Quantization Overview#
Quantization refers to the process of reducing the number of bits that represent a number. This process casts values from float
type to an integer
type that uses fewer bits.
How Quantization Works#
Linear quantization, also known as affine quantization, achieves this process by mapping the range of float values to a quantized range, such as the range for 8-bit integers [-127, 128], and interpolating linearly.
This mapping is expressed by the following mathematical equations:
# process of dequantizing weights:
w_unquantized = scale * (w_quantized - zero_point)
# process of quantizing weights:
w_quantized = clip(round(w_unquantized/scale) + zero_point)

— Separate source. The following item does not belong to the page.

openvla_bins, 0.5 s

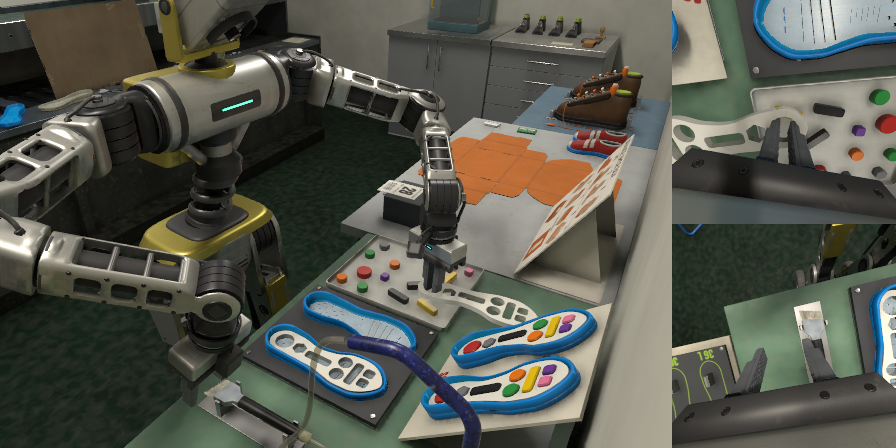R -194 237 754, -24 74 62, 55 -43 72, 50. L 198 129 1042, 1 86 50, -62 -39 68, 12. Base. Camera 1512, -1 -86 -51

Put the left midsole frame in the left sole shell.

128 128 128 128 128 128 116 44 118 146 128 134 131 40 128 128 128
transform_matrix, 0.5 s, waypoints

In the above equations, w_unquantized
and scale
are of type float, and w_quantized
and zero_point
(also called quantization bias, or offset) are of the quantized data type.
Quantization precision#
For quantizating weights, 8-bit as well as 4-bit precision is supported. For activation quantizations, 8-bit is supported.
Symmetric Quantization#
When quantization is performed, constraining the zero_point
to be zero is referred to as symmetric quantization. In this case, the quantization and dequantization operations are further simplified. This is the default mode used by Core ML Tools.
Quantization Granularity#
There are three modes supported for QuantizationGranularity
: per_tensor
, per_channel
, per_block
. per_tensor
granularity computes a single float scale value (and zero point, in the case of symmetric quantization) for the whole tensor. per_channel
granularity uses a scale factor for each outer dimension (also referred to as the output channel
) of the weight tensor. The per_block
granularity shares scale factors across blocks of values in the weight tensor. This helps provide more fine-grained control when quantizing the weight values, which helps improve the accuracy of the model.
Activation Quantization#
Unlike the Pruning or Palettization compression schemes that compress only weights, for 8-bit quantization, activations of the network can also be quantized with their own scale factors.
Activations are quantized using per-tensor
mode. During the process of training or passing calibration data through the model, the values of intermediate activations are observed, and their max and min values are used to compute the quantization scales, which are stored during inference. Quantizing the intermediate tensors may help in inference of networks that are bottlenecked by memory bandwidth due to large activations.
On newer hardware with A17 Pro or M4 chips, such as the iPhone 15 Pro, quantizing both activations and weight to int8
can leverage optimized compute on the Neural Engine. This can help improve runtime latency in compute-bound models.